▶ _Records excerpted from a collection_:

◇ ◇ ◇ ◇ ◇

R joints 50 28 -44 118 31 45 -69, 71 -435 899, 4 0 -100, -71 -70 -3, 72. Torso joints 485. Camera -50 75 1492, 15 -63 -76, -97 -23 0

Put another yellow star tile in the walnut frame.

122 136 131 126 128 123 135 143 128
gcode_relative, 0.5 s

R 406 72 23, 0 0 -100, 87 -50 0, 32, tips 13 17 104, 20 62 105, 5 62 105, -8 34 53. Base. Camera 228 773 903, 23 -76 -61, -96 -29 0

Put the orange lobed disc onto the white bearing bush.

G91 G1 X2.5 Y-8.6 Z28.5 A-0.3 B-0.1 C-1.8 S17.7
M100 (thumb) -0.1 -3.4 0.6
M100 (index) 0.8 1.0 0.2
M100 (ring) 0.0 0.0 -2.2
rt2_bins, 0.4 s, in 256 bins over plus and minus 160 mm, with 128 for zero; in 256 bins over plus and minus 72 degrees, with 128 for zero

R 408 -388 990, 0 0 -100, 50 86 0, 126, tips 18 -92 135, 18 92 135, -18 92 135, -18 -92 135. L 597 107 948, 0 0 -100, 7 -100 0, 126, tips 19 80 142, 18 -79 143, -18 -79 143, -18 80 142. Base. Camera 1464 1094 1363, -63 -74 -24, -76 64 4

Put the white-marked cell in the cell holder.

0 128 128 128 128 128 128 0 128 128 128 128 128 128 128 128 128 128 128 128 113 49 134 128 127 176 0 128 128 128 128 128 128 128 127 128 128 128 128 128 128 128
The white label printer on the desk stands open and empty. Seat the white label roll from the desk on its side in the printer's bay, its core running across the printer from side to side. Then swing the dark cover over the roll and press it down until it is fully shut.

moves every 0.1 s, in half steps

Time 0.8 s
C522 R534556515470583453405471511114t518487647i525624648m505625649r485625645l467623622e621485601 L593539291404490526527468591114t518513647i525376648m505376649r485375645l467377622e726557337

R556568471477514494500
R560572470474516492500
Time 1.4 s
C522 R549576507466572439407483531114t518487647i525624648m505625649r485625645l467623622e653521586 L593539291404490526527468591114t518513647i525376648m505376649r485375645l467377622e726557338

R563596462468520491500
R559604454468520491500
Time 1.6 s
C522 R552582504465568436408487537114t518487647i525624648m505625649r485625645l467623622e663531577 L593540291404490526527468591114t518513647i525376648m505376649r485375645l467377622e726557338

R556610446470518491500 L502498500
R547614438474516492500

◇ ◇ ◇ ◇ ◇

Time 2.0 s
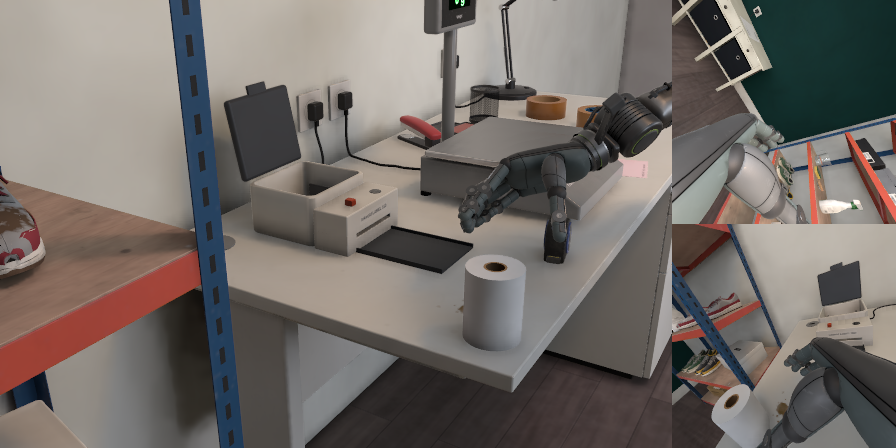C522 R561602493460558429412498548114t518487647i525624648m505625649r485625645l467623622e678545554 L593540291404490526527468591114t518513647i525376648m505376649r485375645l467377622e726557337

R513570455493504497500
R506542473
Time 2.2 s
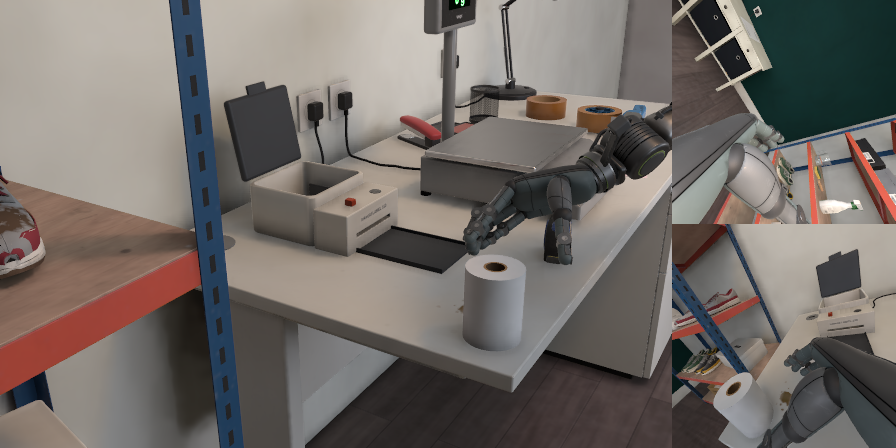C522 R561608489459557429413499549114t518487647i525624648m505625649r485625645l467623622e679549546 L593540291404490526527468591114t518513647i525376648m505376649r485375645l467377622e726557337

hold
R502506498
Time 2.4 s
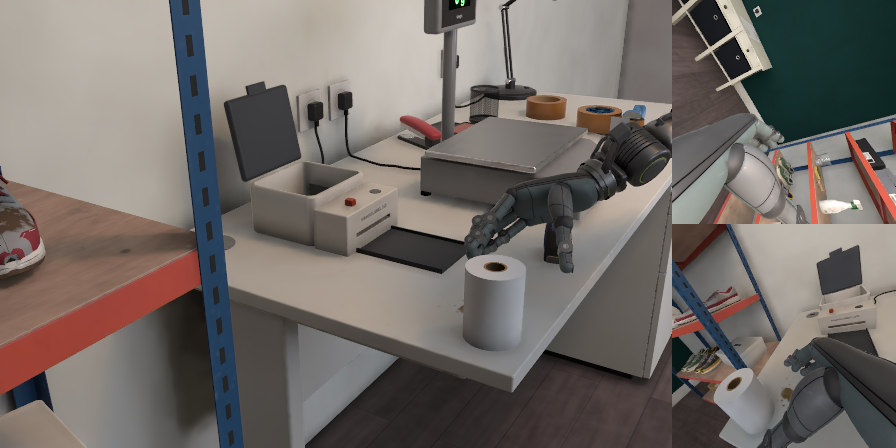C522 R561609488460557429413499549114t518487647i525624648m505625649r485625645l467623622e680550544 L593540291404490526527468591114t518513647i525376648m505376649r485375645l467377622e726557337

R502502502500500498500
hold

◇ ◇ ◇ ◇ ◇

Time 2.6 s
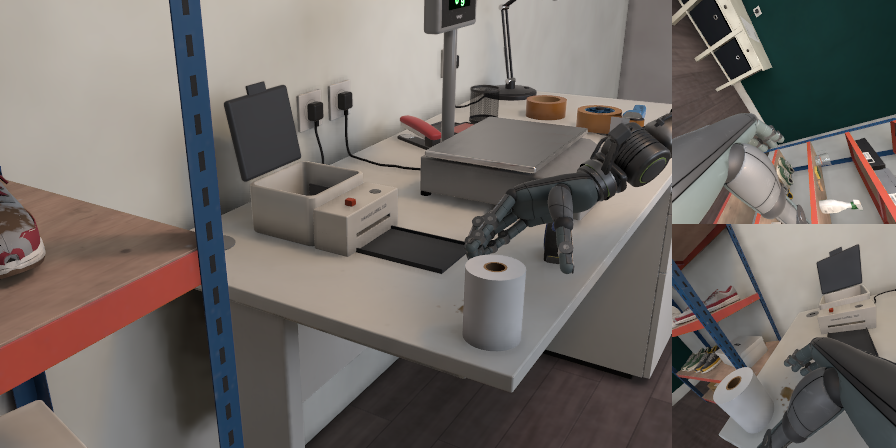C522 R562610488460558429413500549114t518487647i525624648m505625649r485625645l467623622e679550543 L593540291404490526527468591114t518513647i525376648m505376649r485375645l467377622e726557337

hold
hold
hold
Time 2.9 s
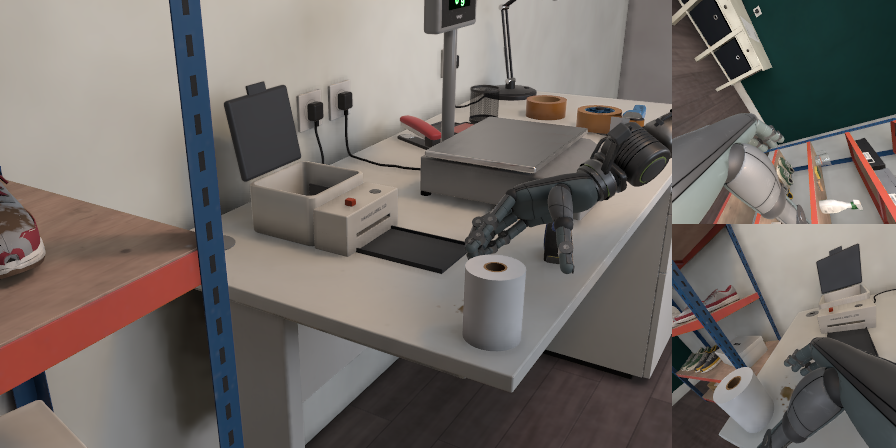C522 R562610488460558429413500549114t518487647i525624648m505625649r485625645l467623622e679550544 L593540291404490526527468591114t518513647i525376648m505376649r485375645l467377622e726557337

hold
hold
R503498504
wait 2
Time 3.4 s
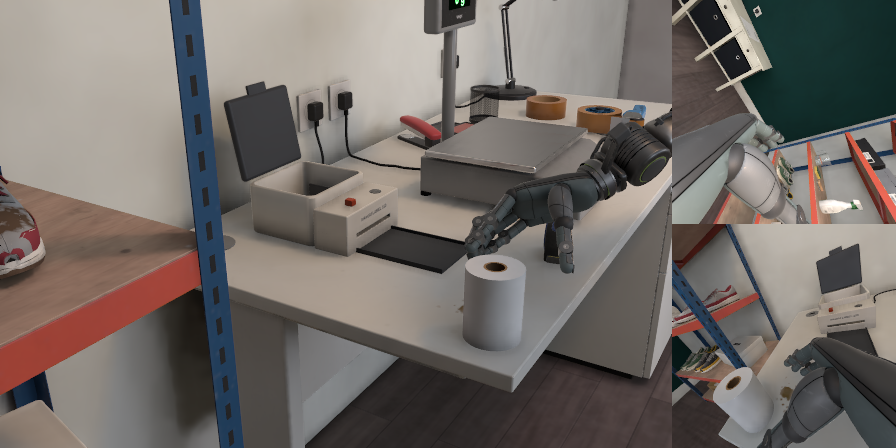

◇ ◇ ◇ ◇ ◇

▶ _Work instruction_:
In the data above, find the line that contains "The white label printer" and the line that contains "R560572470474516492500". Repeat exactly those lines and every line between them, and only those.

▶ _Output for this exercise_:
The white label printer on the desk stands open and empty. Seat the white label roll from the desk on its side in the printer's bay, its core running across the printer from side to side. Then swing the dark cover over the roll and press it down until it is fully shut.

moves every 0.1 s, in half steps

Time 0.8 s
C522 R534556515470583453405471511114t518487647i525624648m505625649r485625645l467623622e621485601 L593539291404490526527468591114t518513647i525376648m505376649r485375645l467377622e726557337

R556568471477514494500
R560572470474516492500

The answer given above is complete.